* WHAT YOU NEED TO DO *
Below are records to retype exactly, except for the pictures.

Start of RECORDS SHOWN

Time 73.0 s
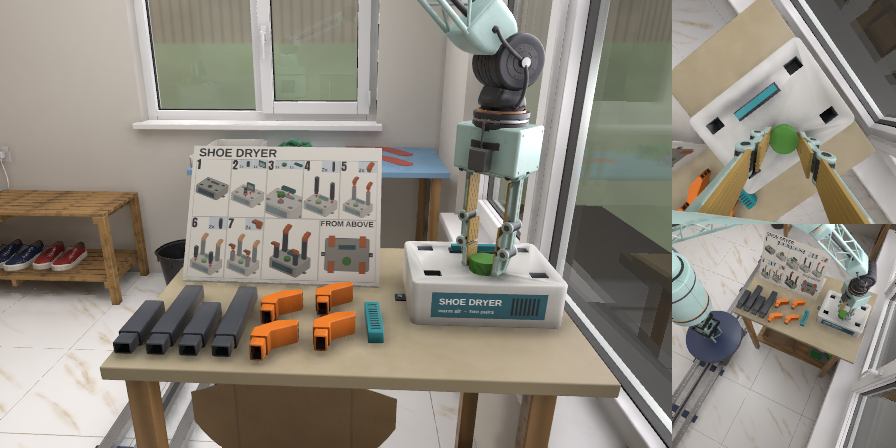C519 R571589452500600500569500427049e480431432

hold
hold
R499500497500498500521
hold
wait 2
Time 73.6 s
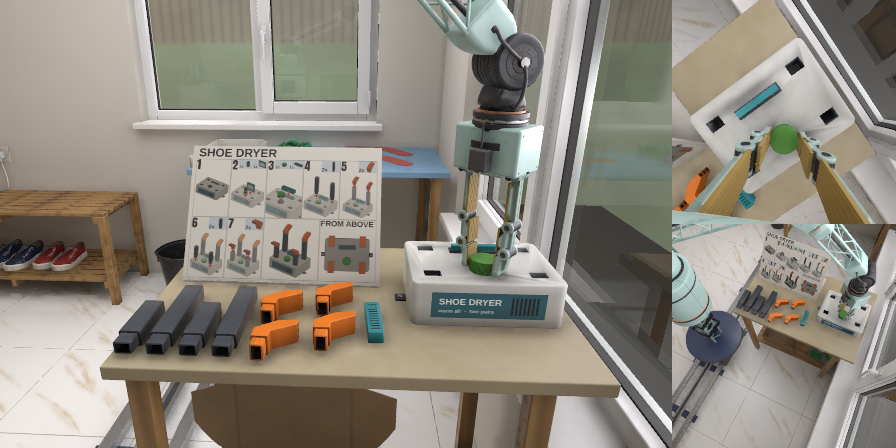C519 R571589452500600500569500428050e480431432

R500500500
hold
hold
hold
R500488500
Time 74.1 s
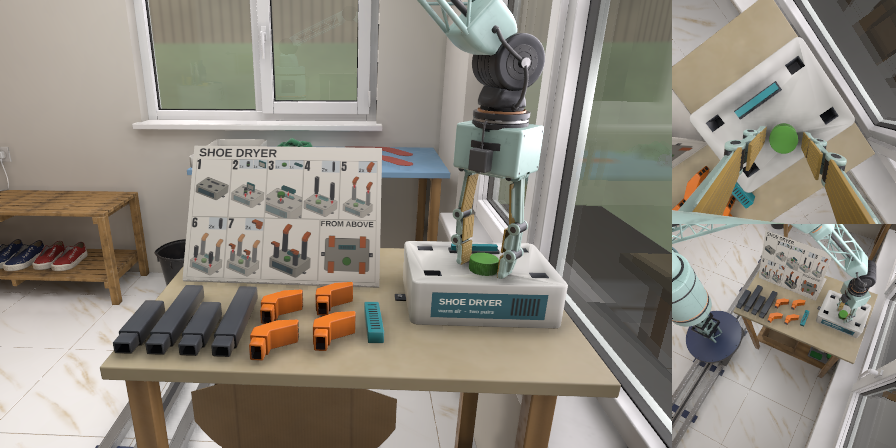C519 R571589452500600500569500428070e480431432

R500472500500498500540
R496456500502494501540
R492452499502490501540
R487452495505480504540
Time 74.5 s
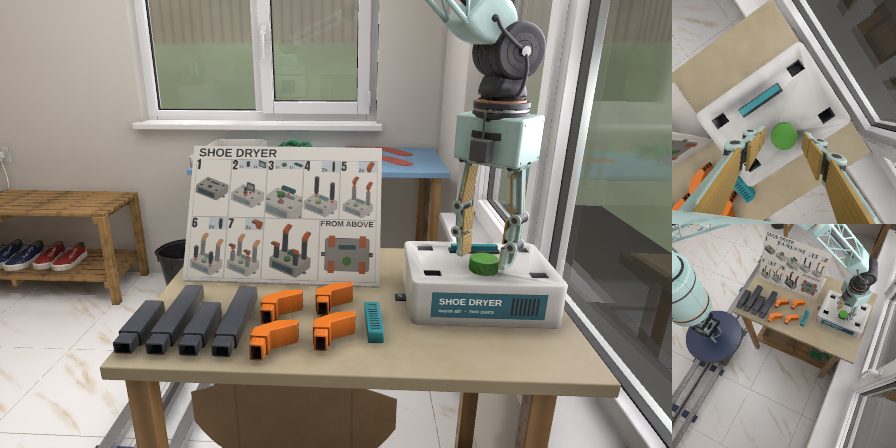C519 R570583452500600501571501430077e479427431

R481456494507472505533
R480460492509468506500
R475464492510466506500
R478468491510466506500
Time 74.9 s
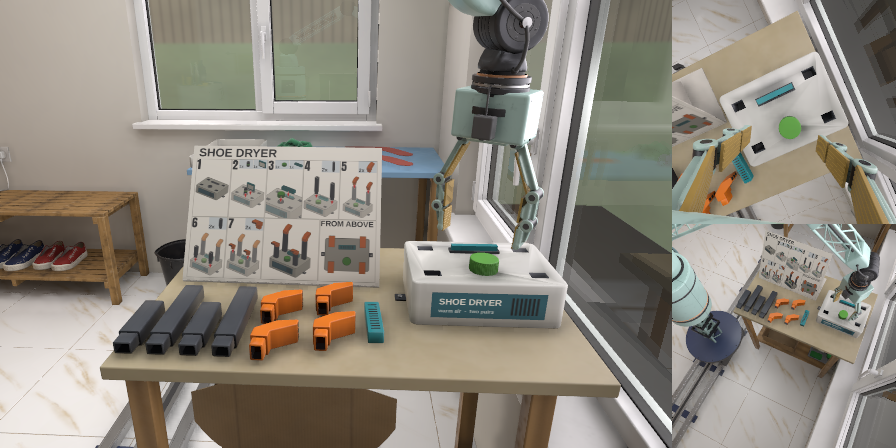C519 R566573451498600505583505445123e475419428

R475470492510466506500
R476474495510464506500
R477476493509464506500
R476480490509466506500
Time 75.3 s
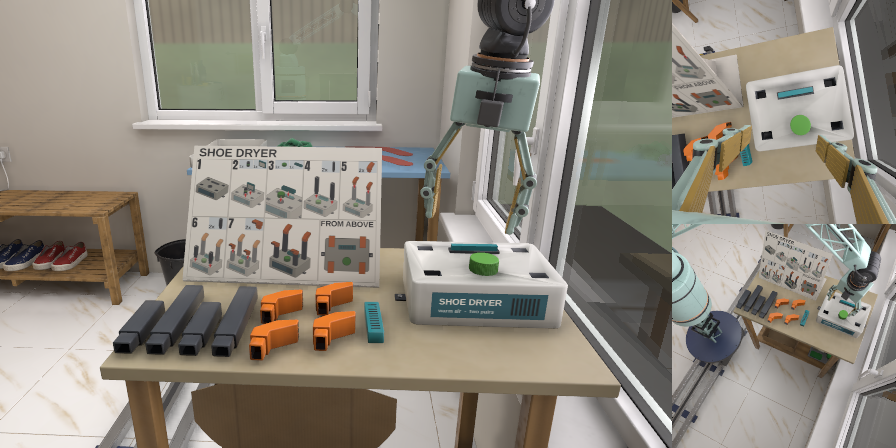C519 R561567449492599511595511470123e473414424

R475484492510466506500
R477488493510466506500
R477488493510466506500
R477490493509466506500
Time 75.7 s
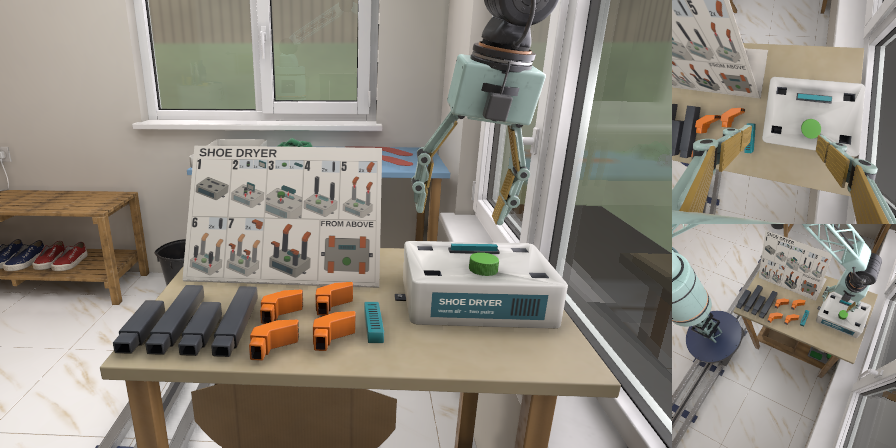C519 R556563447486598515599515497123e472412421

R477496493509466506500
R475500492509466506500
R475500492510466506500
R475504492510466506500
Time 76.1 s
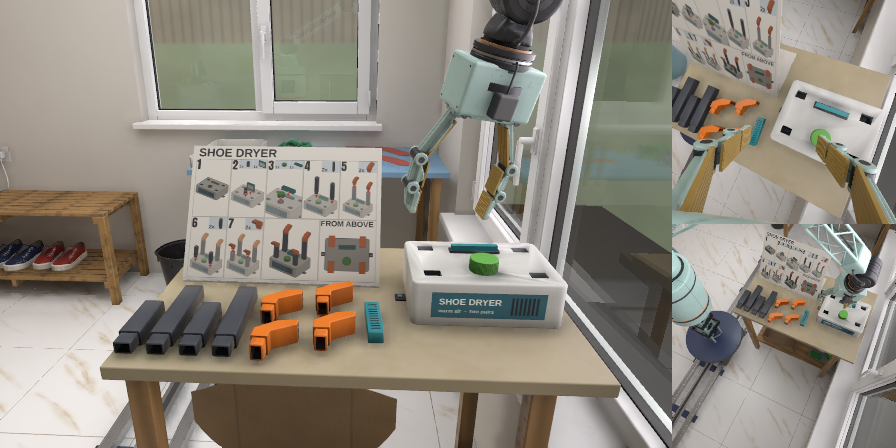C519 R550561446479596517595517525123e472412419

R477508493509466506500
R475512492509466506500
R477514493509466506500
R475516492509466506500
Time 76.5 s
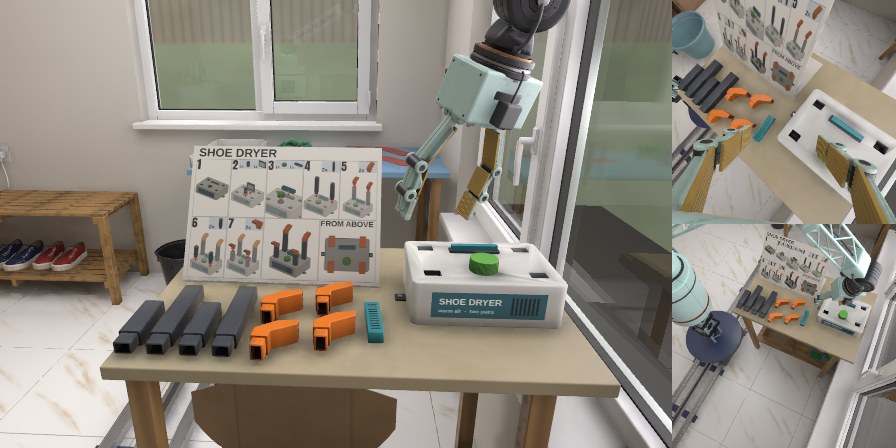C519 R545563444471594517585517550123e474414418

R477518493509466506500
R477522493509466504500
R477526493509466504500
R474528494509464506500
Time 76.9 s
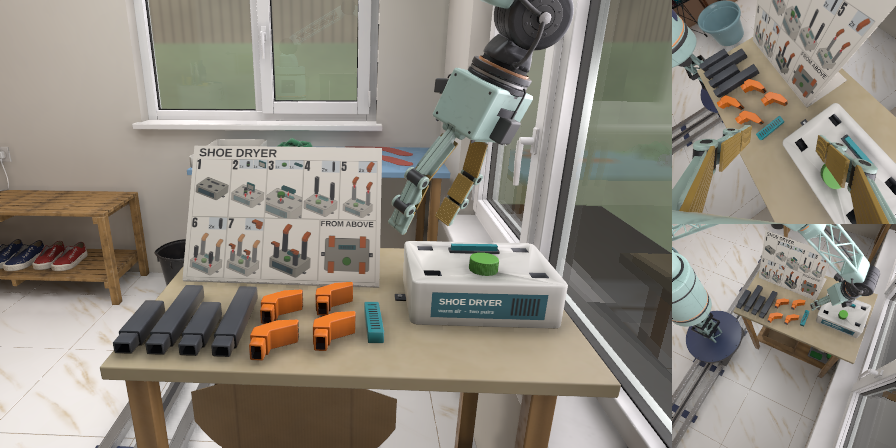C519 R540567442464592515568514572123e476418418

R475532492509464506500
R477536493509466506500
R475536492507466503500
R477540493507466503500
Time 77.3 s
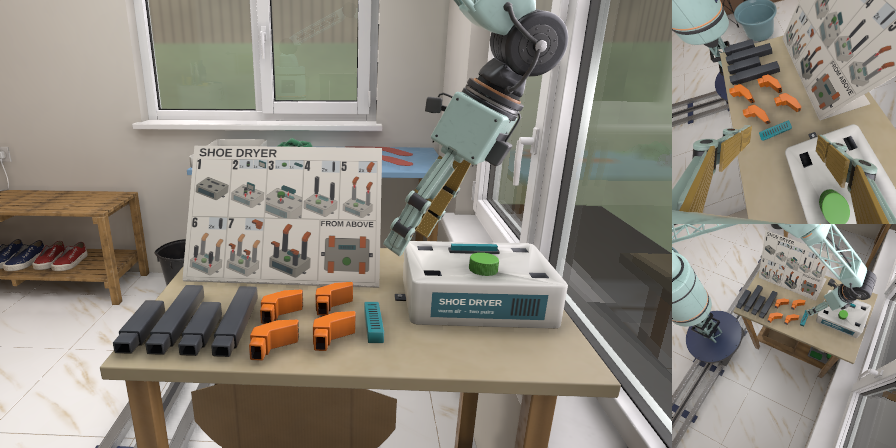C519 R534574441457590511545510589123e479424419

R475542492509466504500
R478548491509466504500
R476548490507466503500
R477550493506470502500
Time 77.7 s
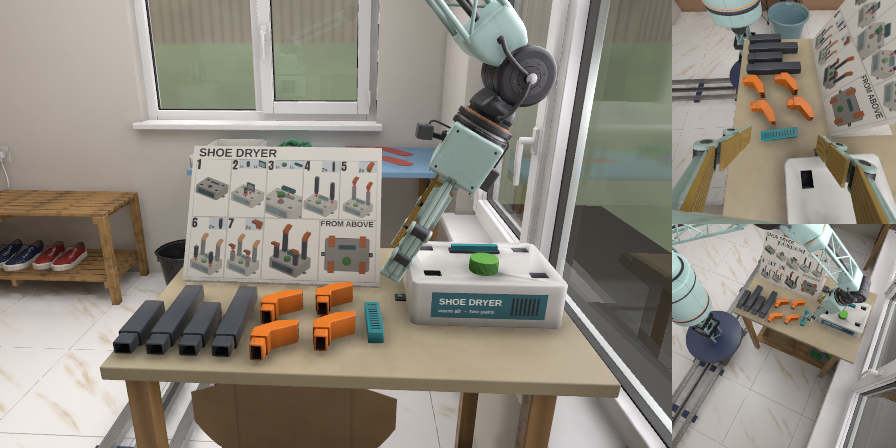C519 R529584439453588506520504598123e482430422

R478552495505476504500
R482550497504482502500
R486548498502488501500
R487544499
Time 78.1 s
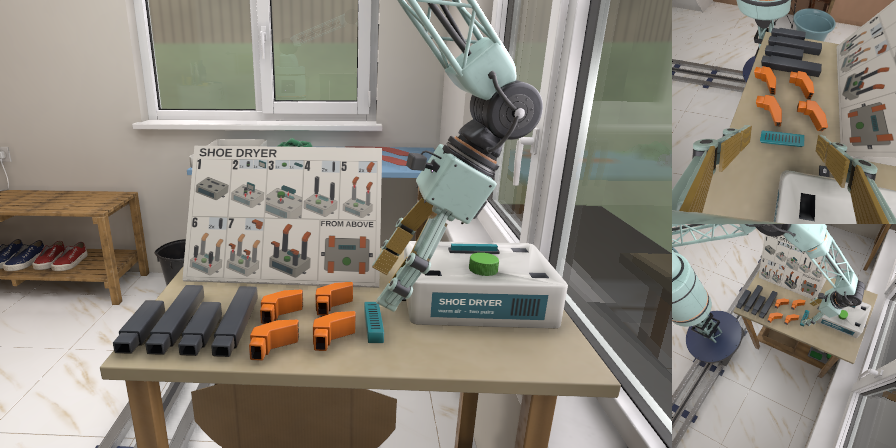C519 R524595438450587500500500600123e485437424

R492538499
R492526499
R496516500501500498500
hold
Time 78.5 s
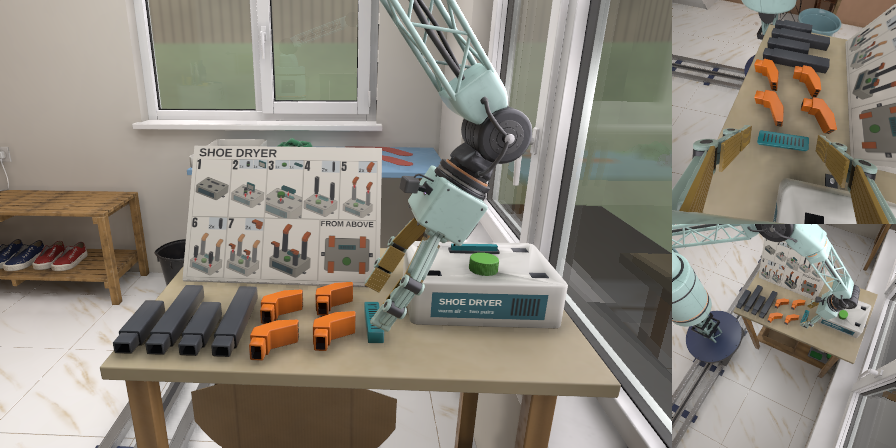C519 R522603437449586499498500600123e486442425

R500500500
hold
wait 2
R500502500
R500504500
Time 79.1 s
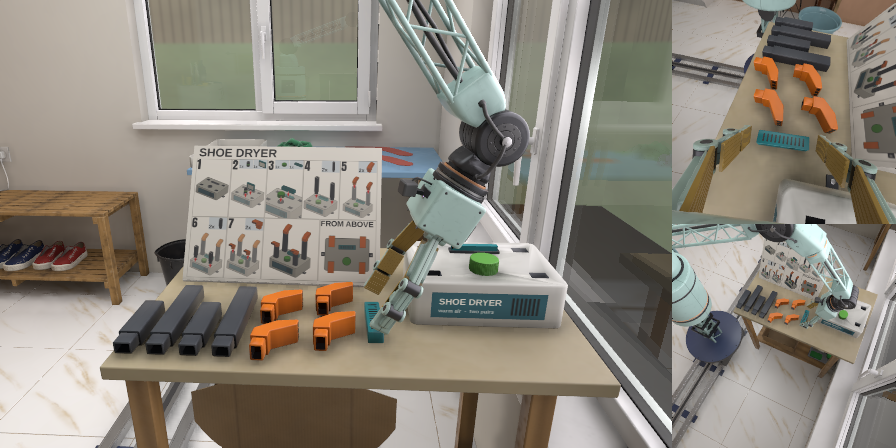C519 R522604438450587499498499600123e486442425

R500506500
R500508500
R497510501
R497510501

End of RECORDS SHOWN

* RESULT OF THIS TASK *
Time 73.0 s
C519 R571589452500600500569500427049e480431432

hold
hold
R499500497500498500521
hold
wait 2
Time 73.6 s
C519 R571589452500600500569500428050e480431432

R500500500
hold
hold
hold
R500488500
Time 74.1 s
C519 R571589452500600500569500428070e480431432

R500472500500498500540
R496456500502494501540
R492452499502490501540
R487452495505480504540
Time 74.5 s
C519 R570583452500600501571501430077e479427431

R481456494507472505533
R480460492509468506500
R475464492510466506500
R478468491510466506500
Time 74.9 s
C519 R566573451498600505583505445123e475419428

R475470492510466506500
R476474495510464506500
R477476493509464506500
R476480490509466506500
Time 75.3 s
C519 R561567449492599511595511470123e473414424

R475484492510466506500
R477488493510466506500
R477488493510466506500
R477490493509466506500
Time 75.7 s
C519 R556563447486598515599515497123e472412421

R477496493509466506500
R475500492509466506500
R475500492510466506500
R475504492510466506500
Time 76.1 s
C519 R550561446479596517595517525123e472412419

R477508493509466506500
R475512492509466506500
R477514493509466506500
R475516492509466506500
Time 76.5 s
C519 R545563444471594517585517550123e474414418

R477518493509466506500
R477522493509466504500
R477526493509466504500
R474528494509464506500
Time 76.9 s
C519 R540567442464592515568514572123e476418418

R475532492509464506500
R477536493509466506500
R475536492507466503500
R477540493507466503500
Time 77.3 s
C519 R534574441457590511545510589123e479424419

R475542492509466504500
R478548491509466504500
R476548490507466503500
R477550493506470502500
Time 77.7 s
C519 R529584439453588506520504598123e482430422

R478552495505476504500
R482550497504482502500
R486548498502488501500
R487544499
Time 78.1 s
C519 R524595438450587500500500600123e485437424

R492538499
R492526499
R496516500501500498500
hold
Time 78.5 s
C519 R522603437449586499498500600123e486442425

R500500500
hold
wait 2
R500502500
R500504500
Time 79.1 s
C519 R522604438450587499498499600123e486442425

R500506500
R500508500
R497510501
R497510501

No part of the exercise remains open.